„Dinghofer“-Preis von DBler für DB: Gründungsvater des antisemitischen Dt.-Nationalismus als Namenspatron

buschenschafter packt ausWenn eine Organisation nach vielen bad news auch mal good news gestalten möchte, dann greift sie gern zum Instrument einer Preisverleihung. Damit die PR-Rakete auch zünden kann, ist Glaubwürdigkeit das A & O – und eine PR-Strategie. Man braucht einen glaubwürdigen Preisverleiher (1), einen glaubwürdigen Empfänger (2) und Adressaten (3) und eine glaubwürdige Begründung (4) und eine glaubwürdigen Namen des Preises (5) und einen glaubwürdigen PR-Verkünder (6). Sonst könnte sich das Projekt ins Gegenteil drehen und weitere bad oder ridiculous news produzieren.
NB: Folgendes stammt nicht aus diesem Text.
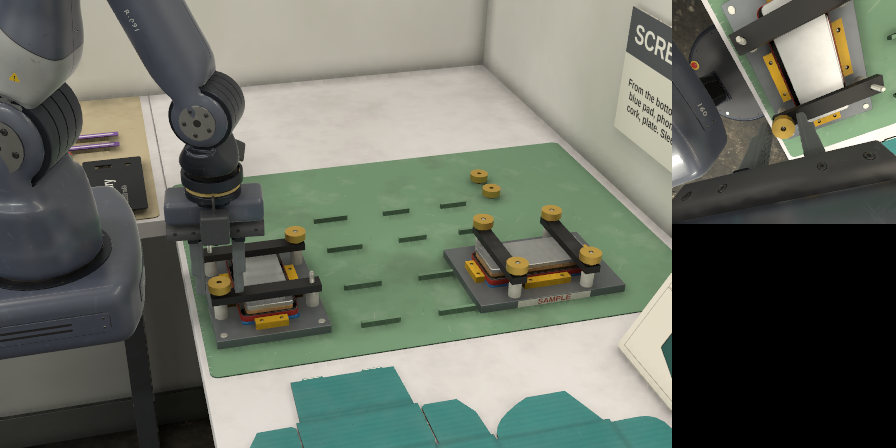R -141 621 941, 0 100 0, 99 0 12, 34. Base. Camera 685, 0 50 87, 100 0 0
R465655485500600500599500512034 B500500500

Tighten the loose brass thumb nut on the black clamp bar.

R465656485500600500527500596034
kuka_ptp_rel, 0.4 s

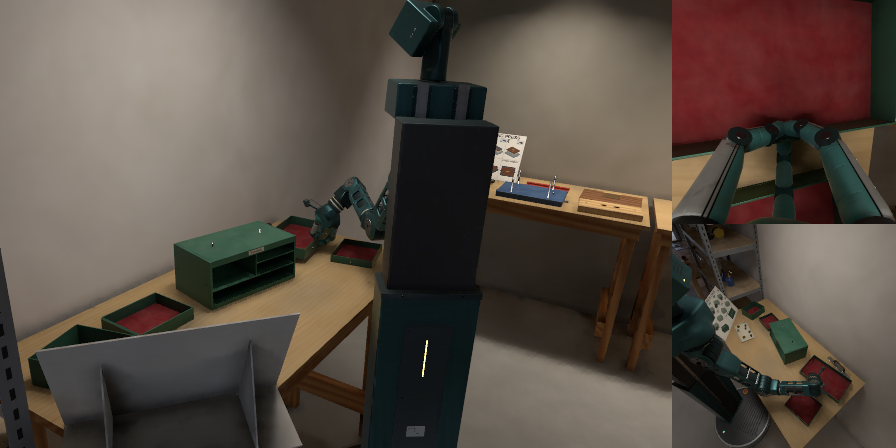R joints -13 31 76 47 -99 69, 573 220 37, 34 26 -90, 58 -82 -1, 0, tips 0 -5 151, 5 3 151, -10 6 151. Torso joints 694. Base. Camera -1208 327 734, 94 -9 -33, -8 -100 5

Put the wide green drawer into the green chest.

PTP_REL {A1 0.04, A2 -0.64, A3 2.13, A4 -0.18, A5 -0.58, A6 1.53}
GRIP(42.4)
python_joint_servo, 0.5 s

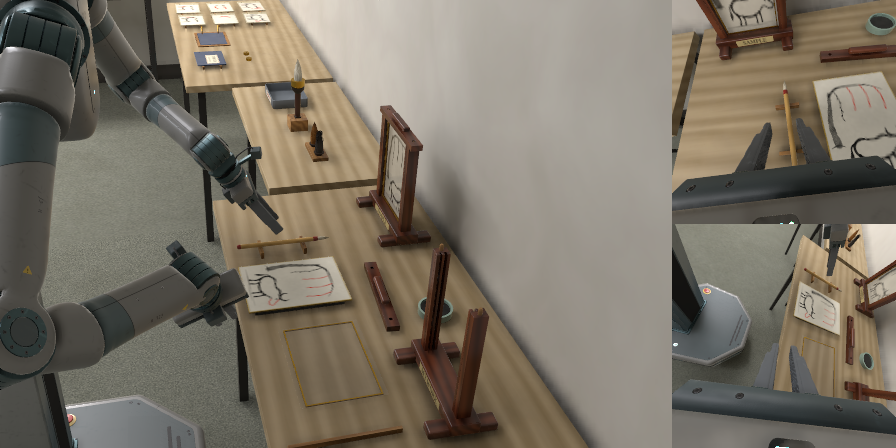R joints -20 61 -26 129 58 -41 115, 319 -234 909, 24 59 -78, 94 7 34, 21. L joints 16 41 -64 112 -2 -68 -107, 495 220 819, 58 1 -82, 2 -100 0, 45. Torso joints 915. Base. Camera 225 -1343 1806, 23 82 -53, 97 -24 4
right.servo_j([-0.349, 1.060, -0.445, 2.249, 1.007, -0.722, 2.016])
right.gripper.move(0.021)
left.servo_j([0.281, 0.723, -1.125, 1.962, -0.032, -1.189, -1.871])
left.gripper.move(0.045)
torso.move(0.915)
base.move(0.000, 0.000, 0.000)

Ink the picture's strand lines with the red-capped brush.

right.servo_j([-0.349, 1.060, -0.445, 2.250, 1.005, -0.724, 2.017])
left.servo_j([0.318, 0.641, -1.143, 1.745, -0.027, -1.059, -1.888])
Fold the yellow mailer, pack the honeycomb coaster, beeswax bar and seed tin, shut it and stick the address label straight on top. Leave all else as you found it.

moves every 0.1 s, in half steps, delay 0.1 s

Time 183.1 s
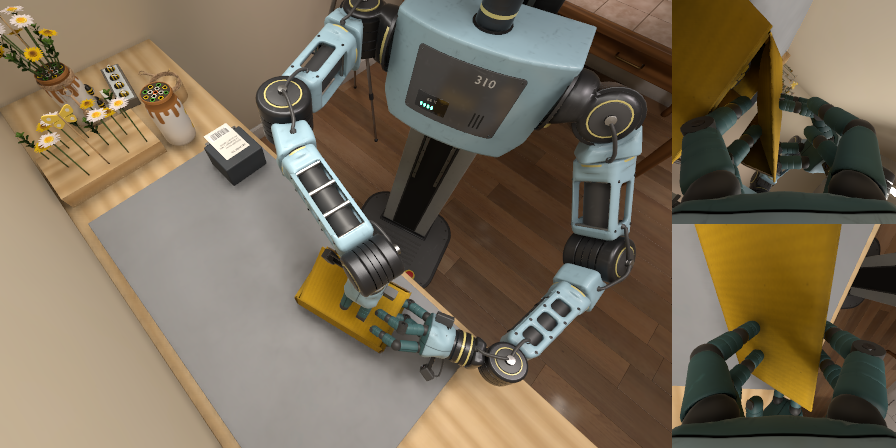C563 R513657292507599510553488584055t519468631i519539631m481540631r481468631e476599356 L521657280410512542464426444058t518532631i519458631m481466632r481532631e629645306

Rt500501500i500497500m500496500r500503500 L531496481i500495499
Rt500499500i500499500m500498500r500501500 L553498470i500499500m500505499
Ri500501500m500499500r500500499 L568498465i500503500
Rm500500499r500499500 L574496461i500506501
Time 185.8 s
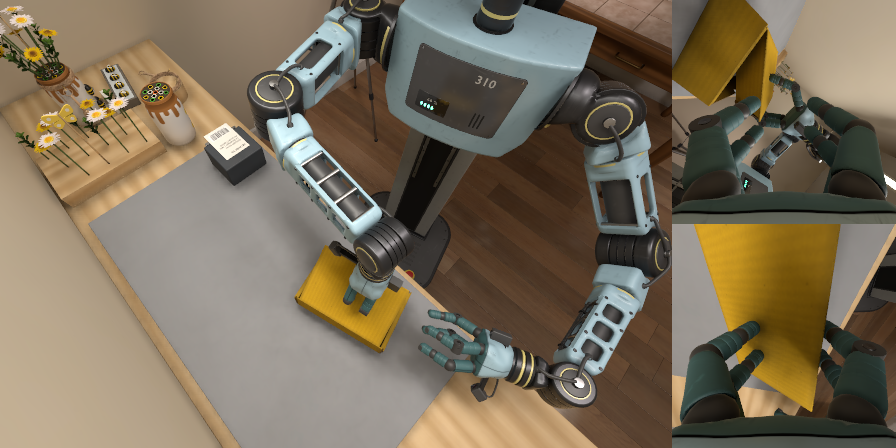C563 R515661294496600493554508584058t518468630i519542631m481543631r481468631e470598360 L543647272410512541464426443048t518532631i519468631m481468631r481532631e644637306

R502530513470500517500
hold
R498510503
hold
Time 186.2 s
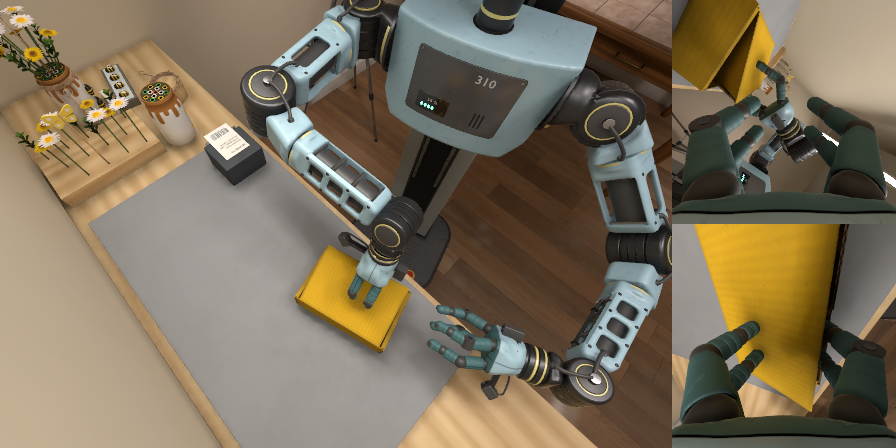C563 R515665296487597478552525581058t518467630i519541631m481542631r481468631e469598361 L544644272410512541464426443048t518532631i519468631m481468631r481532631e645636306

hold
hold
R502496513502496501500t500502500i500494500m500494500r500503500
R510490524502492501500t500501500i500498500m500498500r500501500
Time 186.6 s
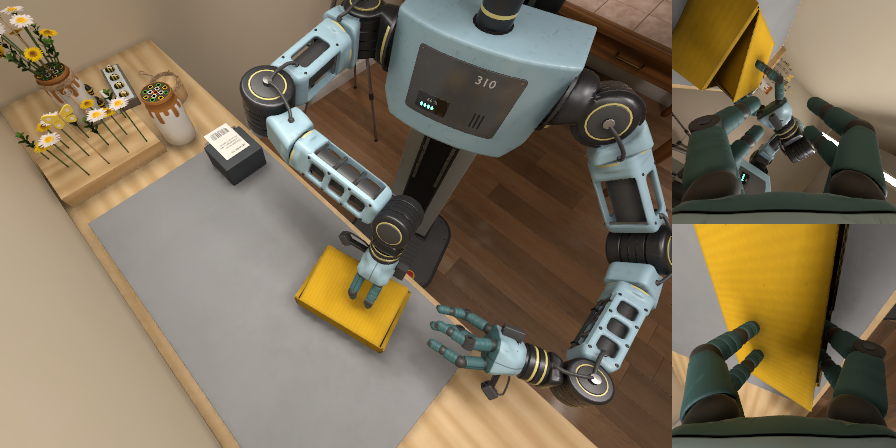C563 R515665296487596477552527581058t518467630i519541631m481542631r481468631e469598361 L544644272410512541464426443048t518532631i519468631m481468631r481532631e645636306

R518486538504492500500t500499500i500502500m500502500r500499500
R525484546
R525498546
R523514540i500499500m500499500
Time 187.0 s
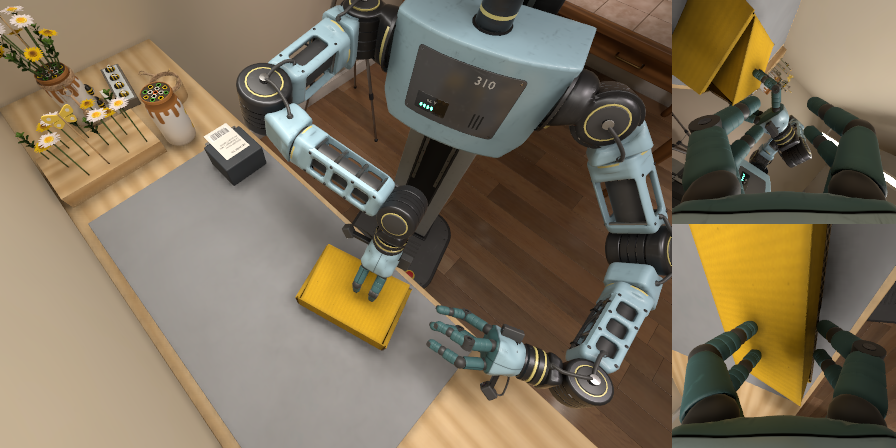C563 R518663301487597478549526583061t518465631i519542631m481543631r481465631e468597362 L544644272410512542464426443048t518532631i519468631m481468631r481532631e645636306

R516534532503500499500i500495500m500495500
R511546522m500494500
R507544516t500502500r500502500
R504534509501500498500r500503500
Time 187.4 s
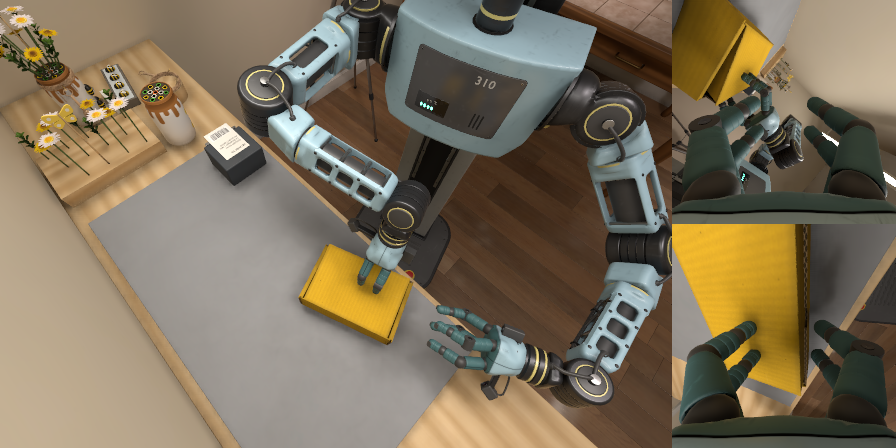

Ein Fall aus der Praxis: (1) Ein scheidender österr. Parlaments-Präsident, FPÖ, und Mitglied einer DB-Burschenschaft, die in den 60er Jahren in Österreich verboten war wegen nicht gerade demokratieförderlicher Aktivitäten, übergab im Oktober die Franz-Dinghofer-Medaille in Wien an … die Dt. Burschenschaft. Dinghofer als Namenspatron (5) gilt laut Kritikern als einer der „Gründungsväter des parteiförmigen, antisemitischen Deutsch-Nationalismus“, Empfänger (2) war ein Vertreter der Wiener Burschenschaft Teutonia als DB-Vorsitzende, bekannt für eine Veranstaltung des Hitler-Vorbilds im Bereich Antisemitismus, von Schönerer; Adressat war die Dt. Burschenschaft (3), der die Vorsitzende der NeuenDB, Arminia Marburg, „offenen Rechtsradikalismus“ vorwirft. Als ein Verkünder des Preises (6) auf einem rechten Portal fungiert ein Bielefelder DB-Burschenschafter.

Und als Krönung die Begründung (4) der Preisverleihung: „Leistungen im Bereich Demokratie“.

Wie ist es um die Glaubwürdigkeit der Positionen (1) bis (6) bei dieser Preisverleihung bestellt?

Einige Kommentare dazu hier im Blog BPA:

Roger: Ein Wiener Olympe dankt stellvertretend Teutonia Wien für burschenschaftliche Verdienste um die Demokratie???
Mit anderen Worten: Ein Vertreter eines Bundes, der wegen Unterstützung des Südtirol-Terrors verboten war, ehrt Vertreter eines Bundes, die erst im letzten Jahr eine Kneipe zu Ehren des antisemitischen Leitwolfes Georg von Schönerer feierten. Dazu passt , dass die Ehrenmedaillie nach dem Gründer einer zutiefst antiesemitischen Partei benannt wurde.
Glückwunsch aber auch, für solche Vorbilder dankt jede Demokratie! O Deutsche Burschenschaft, was für ein beispielloser Niedergang, dass solche Leute heute deine einst stolze Tradition besudeln dürfen.

Anonym: Sehr durchsichtiges Unterfangen. Ein Institut, dessen Führung aus FPÖ-Politikern besteht, die zufällig österreichische Burschenschafter sind, überreicht eine Auszeichnung an die DB-Vorsitzende, die zufällig eine Burschenschaft aus Wien ist…Vivat, crescat, floreat im eigenen Saft!

Erwin Alemin: Peinlich, peinlich, wenn man solche “Auszeichnungen” nötig hat und auch noch stolz darauf ist. Da zeigt sich dieser Burschen Ehre doch wieder von der schönsten Seite.